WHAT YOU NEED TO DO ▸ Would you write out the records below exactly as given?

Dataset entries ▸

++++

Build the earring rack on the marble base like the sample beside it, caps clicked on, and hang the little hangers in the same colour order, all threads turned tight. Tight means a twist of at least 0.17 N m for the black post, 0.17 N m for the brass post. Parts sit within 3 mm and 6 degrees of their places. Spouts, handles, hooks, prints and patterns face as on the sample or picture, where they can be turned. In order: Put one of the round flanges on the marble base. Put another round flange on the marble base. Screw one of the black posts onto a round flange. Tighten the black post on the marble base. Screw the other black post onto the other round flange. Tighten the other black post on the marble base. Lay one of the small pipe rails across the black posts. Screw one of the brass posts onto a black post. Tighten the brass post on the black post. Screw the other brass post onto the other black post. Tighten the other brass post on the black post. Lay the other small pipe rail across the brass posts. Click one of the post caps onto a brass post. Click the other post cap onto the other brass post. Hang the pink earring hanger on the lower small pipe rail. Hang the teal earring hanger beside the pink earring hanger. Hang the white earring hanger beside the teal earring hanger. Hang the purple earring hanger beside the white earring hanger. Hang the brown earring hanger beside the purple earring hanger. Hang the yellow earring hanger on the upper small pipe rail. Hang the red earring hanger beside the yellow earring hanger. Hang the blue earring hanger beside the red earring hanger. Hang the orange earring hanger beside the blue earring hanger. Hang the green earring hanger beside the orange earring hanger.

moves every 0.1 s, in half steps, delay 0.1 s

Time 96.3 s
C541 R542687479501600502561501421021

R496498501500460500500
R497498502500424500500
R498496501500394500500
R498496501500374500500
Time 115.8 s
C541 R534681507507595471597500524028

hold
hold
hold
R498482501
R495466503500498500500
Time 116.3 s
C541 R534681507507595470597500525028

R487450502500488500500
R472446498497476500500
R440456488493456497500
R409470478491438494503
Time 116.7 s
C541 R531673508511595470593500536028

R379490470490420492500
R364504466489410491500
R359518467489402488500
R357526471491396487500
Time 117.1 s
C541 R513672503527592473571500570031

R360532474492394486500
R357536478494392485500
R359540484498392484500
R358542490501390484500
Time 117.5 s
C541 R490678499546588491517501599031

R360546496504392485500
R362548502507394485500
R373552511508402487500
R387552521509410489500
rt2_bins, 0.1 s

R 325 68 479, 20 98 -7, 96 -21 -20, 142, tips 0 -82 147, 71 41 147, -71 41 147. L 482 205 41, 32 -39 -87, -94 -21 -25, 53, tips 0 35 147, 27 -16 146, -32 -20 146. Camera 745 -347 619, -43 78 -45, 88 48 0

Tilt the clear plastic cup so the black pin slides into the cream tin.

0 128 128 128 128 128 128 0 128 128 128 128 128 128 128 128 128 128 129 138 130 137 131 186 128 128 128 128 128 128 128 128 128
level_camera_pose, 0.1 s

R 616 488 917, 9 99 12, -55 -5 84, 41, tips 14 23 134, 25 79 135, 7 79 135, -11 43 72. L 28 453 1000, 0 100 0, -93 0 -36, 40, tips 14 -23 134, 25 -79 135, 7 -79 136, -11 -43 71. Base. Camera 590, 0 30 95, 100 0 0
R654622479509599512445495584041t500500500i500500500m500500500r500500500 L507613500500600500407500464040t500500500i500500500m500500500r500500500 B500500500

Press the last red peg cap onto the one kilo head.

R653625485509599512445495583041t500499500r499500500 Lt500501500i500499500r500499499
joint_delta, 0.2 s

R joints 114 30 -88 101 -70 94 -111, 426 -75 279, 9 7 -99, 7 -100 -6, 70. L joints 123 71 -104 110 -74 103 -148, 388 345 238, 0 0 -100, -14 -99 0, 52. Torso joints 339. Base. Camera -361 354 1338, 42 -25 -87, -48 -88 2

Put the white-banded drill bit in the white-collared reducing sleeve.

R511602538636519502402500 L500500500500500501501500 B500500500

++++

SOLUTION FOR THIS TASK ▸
Build the earring rack on the marble base like the sample beside it, caps clicked on, and hang the little hangers in the same colour order, all threads turned tight. Tight means a twist of at least 0.17 N m for the black post, 0.17 N m for the brass post. Parts sit within 3 mm and 6 degrees of their places. Spouts, handles, hooks, prints and patterns face as on the sample or picture, where they can be turned. In order: Put one of the round flanges on the marble base. Put another round flange on the marble base. Screw one of the black posts onto a round flange. Tighten the black post on the marble base. Screw the other black post onto the other round flange. Tighten the other black post on the marble base. Lay one of the small pipe rails across the black posts. Screw one of the brass posts onto a black post. Tighten the brass post on the black post. Screw the other brass post onto the other black post. Tighten the other brass post on the black post. Lay the other small pipe rail across the brass posts. Click one of the post caps onto a brass post. Click the other post cap onto the other brass post. Hang the pink earring hanger on the lower small pipe rail. Hang the teal earring hanger beside the pink earring hanger. Hang the white earring hanger beside the teal earring hanger. Hang the purple earring hanger beside the white earring hanger. Hang the brown earring hanger beside the purple earring hanger. Hang the yellow earring hanger on the upper small pipe rail. Hang the red earring hanger beside the yellow earring hanger. Hang the blue earring hanger beside the red earring hanger. Hang the orange earring hanger beside the blue earring hanger. Hang the green earring hanger beside the orange earring hanger.

moves every 0.1 s, in half steps, delay 0.1 s

Time 96.3 s
C541 R542687479501600502561501421021

R496498501500460500500
R497498502500424500500
R498496501500394500500
R498496501500374500500
Time 115.8 s
C541 R534681507507595471597500524028

hold
hold
hold
R498482501
R495466503500498500500
Time 116.3 s
C541 R534681507507595470597500525028

R487450502500488500500
R472446498497476500500
R440456488493456497500
R409470478491438494503
Time 116.7 s
C541 R531673508511595470593500536028

R379490470490420492500
R364504466489410491500
R359518467489402488500
R357526471491396487500
Time 117.1 s
C541 R513672503527592473571500570031

R360532474492394486500
R357536478494392485500
R359540484498392484500
R358542490501390484500
Time 117.5 s
C541 R490678499546588491517501599031

R360546496504392485500
R362548502507394485500
R373552511508402487500
R387552521509410489500
rt2_bins, 0.1 s

R 325 68 479, 20 98 -7, 96 -21 -20, 142, tips 0 -82 147, 71 41 147, -71 41 147. L 482 205 41, 32 -39 -87, -94 -21 -25, 53, tips 0 35 147, 27 -16 146, -32 -20 146. Camera 745 -347 619, -43 78 -45, 88 48 0

Tilt the clear plastic cup so the black pin slides into the cream tin.

0 128 128 128 128 128 128 0 128 128 128 128 128 128 128 128 128 128 129 138 130 137 131 186 128 128 128 128 128 128 128 128 128
level_camera_pose, 0.1 s

R 616 488 917, 9 99 12, -55 -5 84, 41, tips 14 23 134, 25 79 135, 7 79 135, -11 43 72. L 28 453 1000, 0 100 0, -93 0 -36, 40, tips 14 -23 134, 25 -79 135, 7 -79 136, -11 -43 71. Base. Camera 590, 0 30 95, 100 0 0
R654622479509599512445495584041t500500500i500500500m500500500r500500500 L507613500500600500407500464040t500500500i500500500m500500500r500500500 B500500500

Press the last red peg cap onto the one kilo head.

R653625485509599512445495583041t500499500r499500500 Lt500501500i500499500r500499499
joint_delta, 0.2 s

R joints 114 30 -88 101 -70 94 -111, 426 -75 279, 9 7 -99, 7 -100 -6, 70. L joints 123 71 -104 110 -74 103 -148, 388 345 238, 0 0 -100, -14 -99 0, 52. Torso joints 339. Base. Camera -361 354 1338, 42 -25 -87, -48 -88 2

Put the white-banded drill bit in the white-collared reducing sleeve.

R511602538636519502402500 L500500500500500501501500 B500500500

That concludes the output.